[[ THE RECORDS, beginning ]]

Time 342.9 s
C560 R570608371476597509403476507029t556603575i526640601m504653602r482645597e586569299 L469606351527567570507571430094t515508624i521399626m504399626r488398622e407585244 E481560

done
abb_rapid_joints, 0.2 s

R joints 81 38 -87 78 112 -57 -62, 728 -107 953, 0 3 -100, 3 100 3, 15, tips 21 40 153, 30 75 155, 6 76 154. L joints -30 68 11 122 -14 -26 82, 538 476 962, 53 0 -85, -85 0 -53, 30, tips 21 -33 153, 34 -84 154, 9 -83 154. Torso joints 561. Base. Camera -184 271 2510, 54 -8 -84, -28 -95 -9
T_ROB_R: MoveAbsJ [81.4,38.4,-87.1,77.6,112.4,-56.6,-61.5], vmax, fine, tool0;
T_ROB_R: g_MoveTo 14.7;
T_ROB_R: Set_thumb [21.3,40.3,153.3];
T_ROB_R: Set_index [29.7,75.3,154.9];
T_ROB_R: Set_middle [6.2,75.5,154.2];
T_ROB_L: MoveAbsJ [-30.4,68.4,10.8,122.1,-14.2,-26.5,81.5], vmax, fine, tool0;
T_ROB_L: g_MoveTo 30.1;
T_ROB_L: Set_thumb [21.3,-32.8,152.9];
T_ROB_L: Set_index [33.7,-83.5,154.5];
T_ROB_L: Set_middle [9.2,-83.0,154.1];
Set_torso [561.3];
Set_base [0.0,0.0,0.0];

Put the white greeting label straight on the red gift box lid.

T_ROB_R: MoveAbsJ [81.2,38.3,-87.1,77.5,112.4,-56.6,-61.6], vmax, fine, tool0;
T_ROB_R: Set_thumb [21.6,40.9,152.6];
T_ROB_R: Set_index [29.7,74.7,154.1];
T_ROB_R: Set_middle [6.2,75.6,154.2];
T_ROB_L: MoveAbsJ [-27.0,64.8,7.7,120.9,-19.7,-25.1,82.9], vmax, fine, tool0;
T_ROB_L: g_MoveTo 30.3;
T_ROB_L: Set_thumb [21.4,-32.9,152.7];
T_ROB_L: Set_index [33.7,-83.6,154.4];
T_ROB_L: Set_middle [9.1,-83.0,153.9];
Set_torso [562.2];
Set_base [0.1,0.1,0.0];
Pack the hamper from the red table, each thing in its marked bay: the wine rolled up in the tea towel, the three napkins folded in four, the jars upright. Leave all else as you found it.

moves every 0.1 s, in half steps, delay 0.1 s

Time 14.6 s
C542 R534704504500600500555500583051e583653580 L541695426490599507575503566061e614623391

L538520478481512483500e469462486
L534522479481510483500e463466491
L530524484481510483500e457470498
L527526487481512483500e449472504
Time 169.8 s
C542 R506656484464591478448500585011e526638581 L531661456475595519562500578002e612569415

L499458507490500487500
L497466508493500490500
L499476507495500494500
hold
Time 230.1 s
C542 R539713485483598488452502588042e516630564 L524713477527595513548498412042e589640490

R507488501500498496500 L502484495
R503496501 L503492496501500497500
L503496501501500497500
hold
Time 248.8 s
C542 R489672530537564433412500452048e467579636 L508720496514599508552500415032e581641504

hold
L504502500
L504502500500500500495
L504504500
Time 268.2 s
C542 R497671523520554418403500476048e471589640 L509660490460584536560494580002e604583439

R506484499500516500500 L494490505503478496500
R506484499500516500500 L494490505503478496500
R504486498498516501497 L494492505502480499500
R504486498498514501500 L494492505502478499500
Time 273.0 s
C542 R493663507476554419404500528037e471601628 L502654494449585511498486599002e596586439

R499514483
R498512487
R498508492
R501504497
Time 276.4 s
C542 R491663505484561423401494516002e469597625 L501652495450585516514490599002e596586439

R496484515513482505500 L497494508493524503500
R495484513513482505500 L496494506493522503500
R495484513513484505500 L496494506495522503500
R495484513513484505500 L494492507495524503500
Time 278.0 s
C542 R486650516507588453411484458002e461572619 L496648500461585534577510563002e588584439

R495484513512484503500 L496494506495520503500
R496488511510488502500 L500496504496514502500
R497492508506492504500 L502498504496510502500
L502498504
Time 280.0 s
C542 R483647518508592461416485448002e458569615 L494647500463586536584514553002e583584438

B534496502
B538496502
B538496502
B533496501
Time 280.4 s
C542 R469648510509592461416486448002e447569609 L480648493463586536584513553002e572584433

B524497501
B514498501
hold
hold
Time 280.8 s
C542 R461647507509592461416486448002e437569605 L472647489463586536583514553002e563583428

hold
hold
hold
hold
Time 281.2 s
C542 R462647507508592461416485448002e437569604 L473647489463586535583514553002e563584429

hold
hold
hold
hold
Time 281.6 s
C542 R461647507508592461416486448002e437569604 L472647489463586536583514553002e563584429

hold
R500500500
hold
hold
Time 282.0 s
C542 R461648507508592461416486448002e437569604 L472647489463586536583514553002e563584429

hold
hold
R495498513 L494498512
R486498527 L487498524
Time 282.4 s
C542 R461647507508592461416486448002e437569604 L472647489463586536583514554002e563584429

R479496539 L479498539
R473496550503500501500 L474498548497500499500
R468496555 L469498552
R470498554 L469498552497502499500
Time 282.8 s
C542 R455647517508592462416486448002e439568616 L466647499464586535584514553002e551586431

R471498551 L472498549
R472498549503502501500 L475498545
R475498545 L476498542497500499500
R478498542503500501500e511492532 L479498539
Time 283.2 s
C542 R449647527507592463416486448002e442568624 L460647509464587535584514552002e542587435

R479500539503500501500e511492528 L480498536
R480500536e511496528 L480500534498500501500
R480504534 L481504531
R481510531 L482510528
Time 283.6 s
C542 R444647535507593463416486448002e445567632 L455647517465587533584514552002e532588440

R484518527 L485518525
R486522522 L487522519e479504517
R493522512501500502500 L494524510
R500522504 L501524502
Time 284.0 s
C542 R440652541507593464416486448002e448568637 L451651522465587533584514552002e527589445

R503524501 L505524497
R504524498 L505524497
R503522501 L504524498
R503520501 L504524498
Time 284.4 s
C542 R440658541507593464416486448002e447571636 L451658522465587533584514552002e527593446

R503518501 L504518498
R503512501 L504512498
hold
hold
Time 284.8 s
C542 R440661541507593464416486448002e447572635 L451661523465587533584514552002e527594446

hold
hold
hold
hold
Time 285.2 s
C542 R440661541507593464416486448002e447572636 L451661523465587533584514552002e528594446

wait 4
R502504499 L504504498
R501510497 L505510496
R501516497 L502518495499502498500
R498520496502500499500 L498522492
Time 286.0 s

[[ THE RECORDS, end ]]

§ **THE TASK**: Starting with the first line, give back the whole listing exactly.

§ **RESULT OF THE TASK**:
Time 342.9 s
C560 R570608371476597509403476507029t556603575i526640601m504653602r482645597e586569299 L469606351527567570507571430094t515508624i521399626m504399626r488398622e407585244 E481560

done
abb_rapid_joints, 0.2 s

R joints 81 38 -87 78 112 -57 -62, 728 -107 953, 0 3 -100, 3 100 3, 15, tips 21 40 153, 30 75 155, 6 76 154. L joints -30 68 11 122 -14 -26 82, 538 476 962, 53 0 -85, -85 0 -53, 30, tips 21 -33 153, 34 -84 154, 9 -83 154. Torso joints 561. Base. Camera -184 271 2510, 54 -8 -84, -28 -95 -9
T_ROB_R: MoveAbsJ [81.4,38.4,-87.1,77.6,112.4,-56.6,-61.5], vmax, fine, tool0;
T_ROB_R: g_MoveTo 14.7;
T_ROB_R: Set_thumb [21.3,40.3,153.3];
T_ROB_R: Set_index [29.7,75.3,154.9];
T_ROB_R: Set_middle [6.2,75.5,154.2];
T_ROB_L: MoveAbsJ [-30.4,68.4,10.8,122.1,-14.2,-26.5,81.5], vmax, fine, tool0;
T_ROB_L: g_MoveTo 30.1;
T_ROB_L: Set_thumb [21.3,-32.8,152.9];
T_ROB_L: Set_index [33.7,-83.5,154.5];
T_ROB_L: Set_middle [9.2,-83.0,154.1];
Set_torso [561.3];
Set_base [0.0,0.0,0.0];

Put the white greeting label straight on the red gift box lid.

T_ROB_R: MoveAbsJ [81.2,38.3,-87.1,77.5,112.4,-56.6,-61.6], vmax, fine, tool0;
T_ROB_R: Set_thumb [21.6,40.9,152.6];
T_ROB_R: Set_index [29.7,74.7,154.1];
T_ROB_R: Set_middle [6.2,75.6,154.2];
T_ROB_L: MoveAbsJ [-27.0,64.8,7.7,120.9,-19.7,-25.1,82.9], vmax, fine, tool0;
T_ROB_L: g_MoveTo 30.3;
T_ROB_L: Set_thumb [21.4,-32.9,152.7];
T_ROB_L: Set_index [33.7,-83.6,154.4];
T_ROB_L: Set_middle [9.1,-83.0,153.9];
Set_torso [562.2];
Set_base [0.1,0.1,0.0];
Pack the hamper from the red table, each thing in its marked bay: the wine rolled up in the tea towel, the three napkins folded in four, the jars upright. Leave all else as you found it.

moves every 0.1 s, in half steps, delay 0.1 s

Time 14.6 s
C542 R534704504500600500555500583051e583653580 L541695426490599507575503566061e614623391

L538520478481512483500e469462486
L534522479481510483500e463466491
L530524484481510483500e457470498
L527526487481512483500e449472504
Time 169.8 s
C542 R506656484464591478448500585011e526638581 L531661456475595519562500578002e612569415

L499458507490500487500
L497466508493500490500
L499476507495500494500
hold
Time 230.1 s
C542 R539713485483598488452502588042e516630564 L524713477527595513548498412042e589640490

R507488501500498496500 L502484495
R503496501 L503492496501500497500
L503496501501500497500
hold
Time 248.8 s
C542 R489672530537564433412500452048e467579636 L508720496514599508552500415032e581641504

hold
L504502500
L504502500500500500495
L504504500
Time 268.2 s
C542 R497671523520554418403500476048e471589640 L509660490460584536560494580002e604583439

R506484499500516500500 L494490505503478496500
R506484499500516500500 L494490505503478496500
R504486498498516501497 L494492505502480499500
R504486498498514501500 L494492505502478499500
Time 273.0 s
C542 R493663507476554419404500528037e471601628 L502654494449585511498486599002e596586439

R499514483
R498512487
R498508492
R501504497
Time 276.4 s
C542 R491663505484561423401494516002e469597625 L501652495450585516514490599002e596586439

R496484515513482505500 L497494508493524503500
R495484513513482505500 L496494506493522503500
R495484513513484505500 L496494506495522503500
R495484513513484505500 L494492507495524503500
Time 278.0 s
C542 R486650516507588453411484458002e461572619 L496648500461585534577510563002e588584439

R495484513512484503500 L496494506495520503500
R496488511510488502500 L500496504496514502500
R497492508506492504500 L502498504496510502500
L502498504
Time 280.0 s
C542 R483647518508592461416485448002e458569615 L494647500463586536584514553002e583584438

B534496502
B538496502
B538496502
B533496501
Time 280.4 s
C542 R469648510509592461416486448002e447569609 L480648493463586536584513553002e572584433

B524497501
B514498501
hold
hold
Time 280.8 s
C542 R461647507509592461416486448002e437569605 L472647489463586536583514553002e563583428

hold
hold
hold
hold
Time 281.2 s
C542 R462647507508592461416485448002e437569604 L473647489463586535583514553002e563584429

hold
hold
hold
hold
Time 281.6 s
C542 R461647507508592461416486448002e437569604 L472647489463586536583514553002e563584429

hold
R500500500
hold
hold
Time 282.0 s
C542 R461648507508592461416486448002e437569604 L472647489463586536583514553002e563584429

hold
hold
R495498513 L494498512
R486498527 L487498524
Time 282.4 s
C542 R461647507508592461416486448002e437569604 L472647489463586536583514554002e563584429

R479496539 L479498539
R473496550503500501500 L474498548497500499500
R468496555 L469498552
R470498554 L469498552497502499500
Time 282.8 s
C542 R455647517508592462416486448002e439568616 L466647499464586535584514553002e551586431

R471498551 L472498549
R472498549503502501500 L475498545
R475498545 L476498542497500499500
R478498542503500501500e511492532 L479498539
Time 283.2 s
C542 R449647527507592463416486448002e442568624 L460647509464587535584514552002e542587435

R479500539503500501500e511492528 L480498536
R480500536e511496528 L480500534498500501500
R480504534 L481504531
R481510531 L482510528
Time 283.6 s
C542 R444647535507593463416486448002e445567632 L455647517465587533584514552002e532588440

R484518527 L485518525
R486522522 L487522519e479504517
R493522512501500502500 L494524510
R500522504 L501524502
Time 284.0 s
C542 R440652541507593464416486448002e448568637 L451651522465587533584514552002e527589445

R503524501 L505524497
R504524498 L505524497
R503522501 L504524498
R503520501 L504524498
Time 284.4 s
C542 R440658541507593464416486448002e447571636 L451658522465587533584514552002e527593446

R503518501 L504518498
R503512501 L504512498
hold
hold
Time 284.8 s
C542 R440661541507593464416486448002e447572635 L451661523465587533584514552002e527594446

hold
hold
hold
hold
Time 285.2 s
C542 R440661541507593464416486448002e447572636 L451661523465587533584514552002e528594446

wait 4
R502504499 L504504498
R501510497 L505510496
R501516497 L502518495499502498500
R498520496502500499500 L498522492
Time 286.0 s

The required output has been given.